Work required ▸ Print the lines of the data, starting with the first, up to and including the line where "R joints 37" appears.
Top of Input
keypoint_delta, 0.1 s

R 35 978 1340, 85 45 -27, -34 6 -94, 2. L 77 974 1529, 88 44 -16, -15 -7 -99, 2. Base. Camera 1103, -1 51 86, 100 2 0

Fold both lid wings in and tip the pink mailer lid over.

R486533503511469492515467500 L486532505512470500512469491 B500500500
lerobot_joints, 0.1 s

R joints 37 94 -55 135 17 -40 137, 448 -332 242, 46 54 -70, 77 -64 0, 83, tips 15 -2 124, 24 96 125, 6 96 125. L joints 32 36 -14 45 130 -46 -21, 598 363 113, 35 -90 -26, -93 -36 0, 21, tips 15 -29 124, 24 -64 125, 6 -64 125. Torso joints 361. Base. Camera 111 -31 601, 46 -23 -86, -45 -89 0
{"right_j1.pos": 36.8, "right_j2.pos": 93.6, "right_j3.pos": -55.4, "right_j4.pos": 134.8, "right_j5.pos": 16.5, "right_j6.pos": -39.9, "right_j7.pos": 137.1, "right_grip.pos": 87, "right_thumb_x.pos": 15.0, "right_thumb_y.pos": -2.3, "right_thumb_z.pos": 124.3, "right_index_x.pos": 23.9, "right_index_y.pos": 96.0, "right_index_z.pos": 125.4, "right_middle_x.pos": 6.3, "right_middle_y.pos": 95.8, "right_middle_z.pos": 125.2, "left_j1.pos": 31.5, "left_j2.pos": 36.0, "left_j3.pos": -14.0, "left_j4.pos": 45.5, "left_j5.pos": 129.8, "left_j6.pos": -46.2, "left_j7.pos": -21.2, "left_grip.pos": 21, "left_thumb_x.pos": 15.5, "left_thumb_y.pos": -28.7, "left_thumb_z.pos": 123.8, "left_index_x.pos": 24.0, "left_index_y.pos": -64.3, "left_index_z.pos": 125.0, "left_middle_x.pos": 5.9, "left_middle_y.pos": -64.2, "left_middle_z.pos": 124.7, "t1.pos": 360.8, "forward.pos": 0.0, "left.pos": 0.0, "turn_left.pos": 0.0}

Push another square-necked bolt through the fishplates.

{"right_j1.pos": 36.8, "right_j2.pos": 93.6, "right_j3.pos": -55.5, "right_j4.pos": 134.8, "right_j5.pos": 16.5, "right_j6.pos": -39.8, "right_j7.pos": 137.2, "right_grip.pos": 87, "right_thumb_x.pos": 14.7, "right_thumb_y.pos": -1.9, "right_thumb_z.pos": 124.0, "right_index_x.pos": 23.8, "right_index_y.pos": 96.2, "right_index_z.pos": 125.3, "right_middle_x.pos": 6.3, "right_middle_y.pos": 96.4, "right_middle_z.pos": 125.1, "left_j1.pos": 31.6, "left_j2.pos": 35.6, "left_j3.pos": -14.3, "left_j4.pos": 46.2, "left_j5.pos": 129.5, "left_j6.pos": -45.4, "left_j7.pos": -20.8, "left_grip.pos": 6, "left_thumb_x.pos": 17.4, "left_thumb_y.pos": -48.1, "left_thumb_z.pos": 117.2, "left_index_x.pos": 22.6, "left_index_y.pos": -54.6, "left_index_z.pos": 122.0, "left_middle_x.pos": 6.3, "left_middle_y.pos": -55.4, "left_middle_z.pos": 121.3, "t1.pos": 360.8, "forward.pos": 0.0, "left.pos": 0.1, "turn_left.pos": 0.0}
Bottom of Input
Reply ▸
keypoint_delta, 0.1 s

R 35 978 1340, 85 45 -27, -34 6 -94, 2. L 77 974 1529, 88 44 -16, -15 -7 -99, 2. Base. Camera 1103, -1 51 86, 100 2 0

Fold both lid wings in and tip the pink mailer lid over.

R486533503511469492515467500 L486532505512470500512469491 B500500500
lerobot_joints, 0.1 s

R joints 37 94 -55 135 17 -40 137, 448 -332 242, 46 54 -70, 77 -64 0, 83, tips 15 -2 124, 24 96 125, 6 96 125. L joints 32 36 -14 45 130 -46 -21, 598 363 113, 35 -90 -26, -93 -36 0, 21, tips 15 -29 124, 24 -64 125, 6 -64 125. Torso joints 361. Base. Camera 111 -31 601, 46 -23 -86, -45 -89 0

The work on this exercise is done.